Cette déclaration n’est pas anodine. Elle montre que la banque centrale tanzanienne ne lit pas AFC comme un simple bailleur de plus, mais comme un outil de politique économique indirecte. Une plateforme capable de relier capitaux, expertise et priorités nationales. Et dans une période où les États africains cherchent des marges de manœuvre plus solides entre dette, investissement et transformation structurelle, cette approche gagne en pertinence.
AFC, une machine financière de plus en plus crédible
Il faut dire qu’AFC arrive à ce rendez-vous avec un profil qui rassure. En janvier 2026, S&P Global Ratings lui a attribué des notes “A/A-1” avec perspective positive, soulignant la robustesse de son profil de crédit, la qualité de sa liquidité et sa capacité à élargir sa base d’actionnaires. L’institution rappelle également qu’elle est notée A3 par Moody’s, avec une perspective stable.
Cette crédibilité financière compte énormément. Elle signifie qu’AFC peut continuer à lever des ressources sur les marchés internationaux dans des conditions compétitives, puis à les redéployer vers les projets africains. Pour un actionnaire souverain comme la Banque de Tanzanie, ce n’est pas un détail. C’est une manière de s’arrimer à une institution capable de transformer une bonne notation en puissance de feu concrète pour les infrastructures, les corridors logistiques, les actifs énergétiques et les chaînes de valeur. Cette interprétation est une inférence fondée sur le rôle d’AFC comme plateforme de mobilisation de capitaux et sur sa notation investment grade.
Une institution africaine qui change d’échelle
Depuis sa création en 2007, AFC affirme avoir investi 18,5 milliards de dollars dans 36 pays africains et compte désormais 48 pays membres. S&P note par ailleurs qu’à fin janvier 2026, l’institution comptait 60 actionnaires, parmi lesquels des souverains, des institutions financières, des fonds de pension et des multilateraux.
Ces chiffres racontent une montée en puissance réelle. Ils montrent qu’AFC n’est plus simplement une institution financière africaine spécialisée. Elle devient progressivement une plateforme continentale capable d’agréger États, investisseurs et partenaires autour d’une même logique : financer des actifs productifs, structurants et transformateurs.

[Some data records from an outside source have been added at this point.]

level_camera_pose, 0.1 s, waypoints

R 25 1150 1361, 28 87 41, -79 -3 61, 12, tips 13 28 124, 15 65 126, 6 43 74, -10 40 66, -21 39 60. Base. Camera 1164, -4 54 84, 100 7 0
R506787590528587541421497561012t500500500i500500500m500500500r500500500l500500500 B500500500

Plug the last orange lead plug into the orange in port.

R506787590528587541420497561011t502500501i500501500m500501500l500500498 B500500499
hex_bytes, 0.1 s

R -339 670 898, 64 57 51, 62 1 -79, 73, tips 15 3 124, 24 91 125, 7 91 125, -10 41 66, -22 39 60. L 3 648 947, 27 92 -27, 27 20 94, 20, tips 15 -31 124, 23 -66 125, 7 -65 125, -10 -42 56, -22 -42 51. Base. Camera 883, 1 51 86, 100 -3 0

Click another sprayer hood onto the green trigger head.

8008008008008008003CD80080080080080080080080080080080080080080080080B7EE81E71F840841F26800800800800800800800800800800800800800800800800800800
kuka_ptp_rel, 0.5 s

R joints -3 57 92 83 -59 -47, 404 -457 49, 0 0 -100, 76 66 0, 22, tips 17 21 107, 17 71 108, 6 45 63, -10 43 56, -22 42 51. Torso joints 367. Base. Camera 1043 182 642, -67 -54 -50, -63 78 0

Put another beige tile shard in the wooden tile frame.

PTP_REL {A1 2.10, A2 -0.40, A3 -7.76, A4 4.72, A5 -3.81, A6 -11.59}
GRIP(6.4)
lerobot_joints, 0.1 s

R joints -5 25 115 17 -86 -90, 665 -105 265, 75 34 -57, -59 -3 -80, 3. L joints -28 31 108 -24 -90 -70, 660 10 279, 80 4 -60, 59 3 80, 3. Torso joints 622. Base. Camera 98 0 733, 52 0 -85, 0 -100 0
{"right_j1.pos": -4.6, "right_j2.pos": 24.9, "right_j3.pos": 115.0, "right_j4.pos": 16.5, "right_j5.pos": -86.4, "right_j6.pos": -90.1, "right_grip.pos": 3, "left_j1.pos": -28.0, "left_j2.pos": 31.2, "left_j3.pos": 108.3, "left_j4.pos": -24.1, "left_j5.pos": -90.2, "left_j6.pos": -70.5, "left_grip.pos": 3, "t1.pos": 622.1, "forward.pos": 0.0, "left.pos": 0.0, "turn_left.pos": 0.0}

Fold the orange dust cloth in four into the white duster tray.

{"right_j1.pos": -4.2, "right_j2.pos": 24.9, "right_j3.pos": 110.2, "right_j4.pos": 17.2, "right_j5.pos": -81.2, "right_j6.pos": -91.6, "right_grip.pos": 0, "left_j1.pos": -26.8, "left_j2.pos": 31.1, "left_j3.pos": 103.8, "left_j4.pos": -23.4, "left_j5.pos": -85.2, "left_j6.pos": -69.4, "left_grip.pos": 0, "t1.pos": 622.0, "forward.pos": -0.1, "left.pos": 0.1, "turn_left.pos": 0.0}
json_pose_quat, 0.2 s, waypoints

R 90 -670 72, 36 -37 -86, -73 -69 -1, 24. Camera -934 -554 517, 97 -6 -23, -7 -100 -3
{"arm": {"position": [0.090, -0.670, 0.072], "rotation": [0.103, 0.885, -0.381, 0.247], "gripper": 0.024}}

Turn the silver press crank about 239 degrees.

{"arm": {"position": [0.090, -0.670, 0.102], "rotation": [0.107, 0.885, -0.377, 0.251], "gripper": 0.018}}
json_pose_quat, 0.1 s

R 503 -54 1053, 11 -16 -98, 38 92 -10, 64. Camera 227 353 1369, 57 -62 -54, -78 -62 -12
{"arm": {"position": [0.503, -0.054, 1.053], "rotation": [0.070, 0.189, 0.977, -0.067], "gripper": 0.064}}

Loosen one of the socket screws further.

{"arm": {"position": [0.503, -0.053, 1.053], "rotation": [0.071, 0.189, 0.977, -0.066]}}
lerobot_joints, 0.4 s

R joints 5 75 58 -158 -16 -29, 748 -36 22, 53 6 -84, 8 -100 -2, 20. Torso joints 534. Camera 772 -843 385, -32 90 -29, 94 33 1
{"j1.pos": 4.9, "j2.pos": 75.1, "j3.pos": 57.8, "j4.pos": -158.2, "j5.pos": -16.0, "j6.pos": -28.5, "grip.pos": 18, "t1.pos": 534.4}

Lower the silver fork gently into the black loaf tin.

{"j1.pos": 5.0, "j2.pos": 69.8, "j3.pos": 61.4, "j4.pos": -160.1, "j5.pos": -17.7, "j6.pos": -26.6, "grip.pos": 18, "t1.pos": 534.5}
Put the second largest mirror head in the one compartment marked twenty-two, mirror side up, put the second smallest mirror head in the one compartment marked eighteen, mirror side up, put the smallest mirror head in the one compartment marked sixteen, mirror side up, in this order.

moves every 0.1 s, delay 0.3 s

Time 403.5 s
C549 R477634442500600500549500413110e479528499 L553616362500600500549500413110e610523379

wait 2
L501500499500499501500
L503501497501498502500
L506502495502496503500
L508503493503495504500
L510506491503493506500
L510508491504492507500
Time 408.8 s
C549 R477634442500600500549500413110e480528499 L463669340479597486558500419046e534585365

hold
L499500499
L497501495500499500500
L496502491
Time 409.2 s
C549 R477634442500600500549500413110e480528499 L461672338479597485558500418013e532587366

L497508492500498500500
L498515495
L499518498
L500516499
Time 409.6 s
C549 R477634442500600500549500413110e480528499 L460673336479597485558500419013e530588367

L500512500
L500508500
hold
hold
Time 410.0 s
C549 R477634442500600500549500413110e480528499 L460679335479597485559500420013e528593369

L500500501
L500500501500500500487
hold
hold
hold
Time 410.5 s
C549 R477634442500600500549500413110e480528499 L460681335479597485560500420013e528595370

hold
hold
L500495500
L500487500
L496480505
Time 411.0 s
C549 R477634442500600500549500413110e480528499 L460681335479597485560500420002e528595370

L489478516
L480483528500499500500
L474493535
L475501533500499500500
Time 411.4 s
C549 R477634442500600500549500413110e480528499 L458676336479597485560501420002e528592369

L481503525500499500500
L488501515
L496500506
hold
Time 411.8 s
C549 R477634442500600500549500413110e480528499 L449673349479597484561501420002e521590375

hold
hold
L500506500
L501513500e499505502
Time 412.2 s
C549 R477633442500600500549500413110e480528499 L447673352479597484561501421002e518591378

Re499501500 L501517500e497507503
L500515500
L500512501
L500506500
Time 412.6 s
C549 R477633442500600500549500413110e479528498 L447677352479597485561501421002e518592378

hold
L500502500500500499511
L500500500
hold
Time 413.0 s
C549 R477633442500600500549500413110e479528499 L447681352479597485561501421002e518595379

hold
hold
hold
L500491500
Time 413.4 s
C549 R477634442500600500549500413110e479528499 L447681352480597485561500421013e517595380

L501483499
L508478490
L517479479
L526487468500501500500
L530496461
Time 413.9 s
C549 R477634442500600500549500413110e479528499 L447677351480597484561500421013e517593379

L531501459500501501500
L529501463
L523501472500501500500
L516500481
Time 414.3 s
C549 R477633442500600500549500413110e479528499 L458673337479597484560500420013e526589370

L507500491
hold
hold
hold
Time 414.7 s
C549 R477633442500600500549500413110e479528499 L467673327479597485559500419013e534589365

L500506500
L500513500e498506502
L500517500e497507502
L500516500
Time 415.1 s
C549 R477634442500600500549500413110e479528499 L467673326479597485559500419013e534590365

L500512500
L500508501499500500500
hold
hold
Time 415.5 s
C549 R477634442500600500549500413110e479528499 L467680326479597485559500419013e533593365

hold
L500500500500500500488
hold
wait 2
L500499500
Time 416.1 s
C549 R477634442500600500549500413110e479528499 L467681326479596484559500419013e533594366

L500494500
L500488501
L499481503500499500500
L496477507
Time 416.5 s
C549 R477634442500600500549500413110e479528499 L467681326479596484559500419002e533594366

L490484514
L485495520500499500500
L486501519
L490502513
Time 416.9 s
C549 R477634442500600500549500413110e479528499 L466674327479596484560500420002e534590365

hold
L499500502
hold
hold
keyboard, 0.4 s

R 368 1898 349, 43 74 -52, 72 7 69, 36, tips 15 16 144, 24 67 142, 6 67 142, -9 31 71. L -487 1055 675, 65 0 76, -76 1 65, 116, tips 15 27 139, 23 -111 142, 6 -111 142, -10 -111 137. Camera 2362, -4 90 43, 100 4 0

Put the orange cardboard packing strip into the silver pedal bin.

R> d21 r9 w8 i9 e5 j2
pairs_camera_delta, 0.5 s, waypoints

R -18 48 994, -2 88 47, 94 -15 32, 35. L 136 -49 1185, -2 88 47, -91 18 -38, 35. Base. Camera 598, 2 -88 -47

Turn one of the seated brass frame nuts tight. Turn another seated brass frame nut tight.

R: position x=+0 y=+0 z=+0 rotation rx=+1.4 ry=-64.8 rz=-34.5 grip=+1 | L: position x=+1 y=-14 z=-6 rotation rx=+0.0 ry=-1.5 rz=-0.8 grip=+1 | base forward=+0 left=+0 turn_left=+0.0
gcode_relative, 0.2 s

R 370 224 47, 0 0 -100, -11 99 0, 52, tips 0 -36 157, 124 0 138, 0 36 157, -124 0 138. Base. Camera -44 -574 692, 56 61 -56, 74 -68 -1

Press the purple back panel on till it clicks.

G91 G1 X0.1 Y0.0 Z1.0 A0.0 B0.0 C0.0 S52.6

Il est vrai, comme le relève S&P, que l’actionnariat reste encore concentré, avec un poids important des acteurs nigérians. Mais la diversification en cours, à laquelle participe précisément l’entrée de la Banque de Tanzanie, contribue à élargir l’assise géographique et politique de l’institution.
La Tanzanie fait plus qu’un placement, elle prend position
Au fond, la vraie portée de cette annonce est là. En entrant au capital d’Africa Finance Corporation, la Banque de Tanzanie ne fait pas un simple placement institutionnel. Elle prend position dans une architecture africaine du financement qui devient de plus en plus stratégique. Elle s’offre un canal plus direct vers les ressources, mais aussi une place plus proche des centres de décision où se conçoivent les grands montages d’infrastructures et de développement industriel.
Dans une Afrique qui veut produire plus, transformer davantage et mieux connecter ses marchés, cette décision a une résonance particulière. Elle dit qu’un pays peut chercher à financer son avenir non seulement en empruntant, mais aussi en s’adossant à des institutions qu’il choisit de renforcer de l’intérieur.